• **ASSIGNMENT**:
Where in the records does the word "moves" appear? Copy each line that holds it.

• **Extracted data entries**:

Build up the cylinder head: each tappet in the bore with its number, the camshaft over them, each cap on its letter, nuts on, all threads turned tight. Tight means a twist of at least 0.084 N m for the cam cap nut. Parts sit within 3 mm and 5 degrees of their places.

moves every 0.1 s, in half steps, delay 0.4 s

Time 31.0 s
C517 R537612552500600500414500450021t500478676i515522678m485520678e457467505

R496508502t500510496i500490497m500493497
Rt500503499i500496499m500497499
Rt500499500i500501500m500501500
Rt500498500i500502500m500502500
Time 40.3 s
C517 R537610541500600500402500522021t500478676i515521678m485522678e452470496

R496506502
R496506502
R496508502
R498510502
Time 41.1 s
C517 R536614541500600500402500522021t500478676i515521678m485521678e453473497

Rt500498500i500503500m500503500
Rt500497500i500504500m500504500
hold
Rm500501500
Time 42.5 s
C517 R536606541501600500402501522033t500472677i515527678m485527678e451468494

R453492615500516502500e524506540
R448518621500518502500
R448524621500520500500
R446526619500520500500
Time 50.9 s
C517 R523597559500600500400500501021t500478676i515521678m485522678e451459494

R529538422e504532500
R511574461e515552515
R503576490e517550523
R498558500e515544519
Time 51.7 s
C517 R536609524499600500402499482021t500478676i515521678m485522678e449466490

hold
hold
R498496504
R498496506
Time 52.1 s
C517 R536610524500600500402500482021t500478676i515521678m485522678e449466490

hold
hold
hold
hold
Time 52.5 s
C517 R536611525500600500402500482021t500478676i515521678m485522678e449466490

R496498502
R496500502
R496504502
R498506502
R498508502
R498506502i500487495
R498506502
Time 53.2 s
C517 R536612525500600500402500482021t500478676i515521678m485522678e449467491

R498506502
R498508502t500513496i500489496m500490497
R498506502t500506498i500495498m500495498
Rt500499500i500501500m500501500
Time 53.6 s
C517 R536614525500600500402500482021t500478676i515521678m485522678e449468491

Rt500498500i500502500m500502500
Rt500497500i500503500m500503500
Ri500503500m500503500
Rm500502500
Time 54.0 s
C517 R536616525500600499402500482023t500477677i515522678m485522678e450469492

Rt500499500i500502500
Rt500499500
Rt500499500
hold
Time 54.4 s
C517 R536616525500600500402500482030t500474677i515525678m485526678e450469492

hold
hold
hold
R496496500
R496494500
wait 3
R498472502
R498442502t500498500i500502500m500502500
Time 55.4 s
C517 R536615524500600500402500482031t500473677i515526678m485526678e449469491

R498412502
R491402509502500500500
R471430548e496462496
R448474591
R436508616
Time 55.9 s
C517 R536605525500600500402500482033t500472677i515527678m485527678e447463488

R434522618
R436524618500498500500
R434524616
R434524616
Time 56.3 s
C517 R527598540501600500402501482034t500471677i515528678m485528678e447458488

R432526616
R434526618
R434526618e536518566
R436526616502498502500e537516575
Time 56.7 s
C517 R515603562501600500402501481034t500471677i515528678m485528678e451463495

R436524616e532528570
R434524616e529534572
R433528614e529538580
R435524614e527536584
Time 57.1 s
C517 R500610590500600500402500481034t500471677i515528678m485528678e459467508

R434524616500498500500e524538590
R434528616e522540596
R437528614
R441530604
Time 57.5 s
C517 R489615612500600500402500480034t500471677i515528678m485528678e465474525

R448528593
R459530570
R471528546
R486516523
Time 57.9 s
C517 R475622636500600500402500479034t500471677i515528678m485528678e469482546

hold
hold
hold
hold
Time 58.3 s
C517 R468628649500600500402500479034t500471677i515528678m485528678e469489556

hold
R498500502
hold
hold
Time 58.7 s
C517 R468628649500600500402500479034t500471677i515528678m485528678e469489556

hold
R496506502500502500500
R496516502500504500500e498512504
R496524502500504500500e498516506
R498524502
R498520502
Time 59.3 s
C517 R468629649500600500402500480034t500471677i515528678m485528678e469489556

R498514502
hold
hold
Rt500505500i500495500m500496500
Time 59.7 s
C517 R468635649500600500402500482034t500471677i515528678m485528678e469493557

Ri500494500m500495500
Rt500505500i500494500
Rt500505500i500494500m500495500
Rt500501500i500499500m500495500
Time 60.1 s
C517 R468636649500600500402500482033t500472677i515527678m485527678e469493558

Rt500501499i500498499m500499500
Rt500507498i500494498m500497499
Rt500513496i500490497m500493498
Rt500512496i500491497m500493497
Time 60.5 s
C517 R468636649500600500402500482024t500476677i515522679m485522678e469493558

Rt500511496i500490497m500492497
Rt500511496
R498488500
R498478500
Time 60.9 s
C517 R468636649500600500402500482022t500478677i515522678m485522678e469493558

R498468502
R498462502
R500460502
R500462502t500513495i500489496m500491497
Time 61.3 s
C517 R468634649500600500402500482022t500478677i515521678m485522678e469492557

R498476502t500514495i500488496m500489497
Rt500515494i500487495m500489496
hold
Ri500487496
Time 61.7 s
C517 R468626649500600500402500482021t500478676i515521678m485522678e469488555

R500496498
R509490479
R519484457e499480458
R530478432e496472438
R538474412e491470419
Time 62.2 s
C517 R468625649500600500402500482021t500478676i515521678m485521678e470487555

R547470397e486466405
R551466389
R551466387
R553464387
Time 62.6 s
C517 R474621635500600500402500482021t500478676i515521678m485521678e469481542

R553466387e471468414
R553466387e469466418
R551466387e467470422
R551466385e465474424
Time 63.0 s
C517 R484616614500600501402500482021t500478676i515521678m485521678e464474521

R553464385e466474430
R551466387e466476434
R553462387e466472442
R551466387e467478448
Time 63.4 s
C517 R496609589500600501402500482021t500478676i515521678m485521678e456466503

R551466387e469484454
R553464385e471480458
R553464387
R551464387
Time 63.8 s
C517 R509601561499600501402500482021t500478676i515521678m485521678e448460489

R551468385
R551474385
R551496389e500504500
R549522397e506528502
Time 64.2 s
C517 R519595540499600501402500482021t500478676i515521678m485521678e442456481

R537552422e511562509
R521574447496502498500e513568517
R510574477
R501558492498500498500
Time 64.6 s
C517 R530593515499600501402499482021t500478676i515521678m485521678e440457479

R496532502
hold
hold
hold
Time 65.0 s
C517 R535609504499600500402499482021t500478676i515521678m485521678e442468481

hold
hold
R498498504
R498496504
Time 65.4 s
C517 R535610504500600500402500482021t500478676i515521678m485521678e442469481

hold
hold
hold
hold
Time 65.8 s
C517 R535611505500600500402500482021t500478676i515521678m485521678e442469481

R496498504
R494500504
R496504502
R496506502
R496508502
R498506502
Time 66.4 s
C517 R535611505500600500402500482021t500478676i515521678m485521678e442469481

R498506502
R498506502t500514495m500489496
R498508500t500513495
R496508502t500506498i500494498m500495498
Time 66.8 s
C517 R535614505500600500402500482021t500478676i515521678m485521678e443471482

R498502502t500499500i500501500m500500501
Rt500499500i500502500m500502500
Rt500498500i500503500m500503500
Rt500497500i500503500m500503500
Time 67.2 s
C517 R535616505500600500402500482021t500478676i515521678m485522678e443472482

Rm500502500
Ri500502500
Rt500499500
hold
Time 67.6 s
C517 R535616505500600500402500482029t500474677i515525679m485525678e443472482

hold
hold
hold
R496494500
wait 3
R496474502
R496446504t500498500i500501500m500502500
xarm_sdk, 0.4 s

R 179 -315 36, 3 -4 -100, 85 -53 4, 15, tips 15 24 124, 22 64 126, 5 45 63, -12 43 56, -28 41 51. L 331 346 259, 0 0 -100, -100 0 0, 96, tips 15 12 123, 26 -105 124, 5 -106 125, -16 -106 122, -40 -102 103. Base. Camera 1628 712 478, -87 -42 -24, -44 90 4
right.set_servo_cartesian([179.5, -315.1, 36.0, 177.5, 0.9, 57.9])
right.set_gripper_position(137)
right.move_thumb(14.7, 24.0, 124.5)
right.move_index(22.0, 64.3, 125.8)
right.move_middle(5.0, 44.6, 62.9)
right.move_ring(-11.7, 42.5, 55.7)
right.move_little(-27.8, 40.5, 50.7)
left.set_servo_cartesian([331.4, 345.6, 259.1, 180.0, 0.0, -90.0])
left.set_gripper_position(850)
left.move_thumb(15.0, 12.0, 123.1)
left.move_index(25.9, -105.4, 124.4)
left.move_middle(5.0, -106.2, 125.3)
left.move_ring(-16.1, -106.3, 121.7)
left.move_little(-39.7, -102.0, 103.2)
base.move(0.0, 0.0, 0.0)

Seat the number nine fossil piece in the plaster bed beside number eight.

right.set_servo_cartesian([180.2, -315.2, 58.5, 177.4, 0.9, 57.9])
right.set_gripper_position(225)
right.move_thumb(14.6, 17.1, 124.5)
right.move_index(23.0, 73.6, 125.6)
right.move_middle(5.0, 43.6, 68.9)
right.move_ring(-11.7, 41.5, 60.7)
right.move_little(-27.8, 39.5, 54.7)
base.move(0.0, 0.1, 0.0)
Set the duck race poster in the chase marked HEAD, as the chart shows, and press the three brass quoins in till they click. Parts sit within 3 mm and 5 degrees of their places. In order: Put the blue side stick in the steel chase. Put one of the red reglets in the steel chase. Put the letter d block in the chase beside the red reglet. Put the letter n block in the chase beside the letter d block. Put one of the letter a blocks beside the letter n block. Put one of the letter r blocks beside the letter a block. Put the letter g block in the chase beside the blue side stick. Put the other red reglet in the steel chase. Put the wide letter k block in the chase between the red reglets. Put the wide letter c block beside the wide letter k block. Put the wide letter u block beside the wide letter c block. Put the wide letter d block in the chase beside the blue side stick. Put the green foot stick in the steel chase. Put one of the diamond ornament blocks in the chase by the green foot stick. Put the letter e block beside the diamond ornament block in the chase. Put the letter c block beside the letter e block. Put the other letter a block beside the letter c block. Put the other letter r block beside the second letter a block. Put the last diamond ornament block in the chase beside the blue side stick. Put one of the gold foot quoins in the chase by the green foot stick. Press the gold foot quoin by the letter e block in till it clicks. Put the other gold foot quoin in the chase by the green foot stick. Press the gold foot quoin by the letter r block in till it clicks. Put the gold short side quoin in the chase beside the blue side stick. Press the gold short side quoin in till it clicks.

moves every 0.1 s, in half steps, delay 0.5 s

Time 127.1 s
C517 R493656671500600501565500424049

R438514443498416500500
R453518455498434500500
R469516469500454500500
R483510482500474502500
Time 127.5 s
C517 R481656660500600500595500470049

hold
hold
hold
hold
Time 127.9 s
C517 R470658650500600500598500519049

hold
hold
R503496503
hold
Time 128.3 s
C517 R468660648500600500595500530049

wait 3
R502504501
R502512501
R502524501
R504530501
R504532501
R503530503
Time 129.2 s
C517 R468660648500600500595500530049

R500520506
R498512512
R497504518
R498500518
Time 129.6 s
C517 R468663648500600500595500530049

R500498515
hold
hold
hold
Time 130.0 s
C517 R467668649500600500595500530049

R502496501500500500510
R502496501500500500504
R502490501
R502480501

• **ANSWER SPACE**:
moves every 0.1 s, in half steps, delay 0.4 s
moves every 0.1 s, in half steps, delay 0.5 s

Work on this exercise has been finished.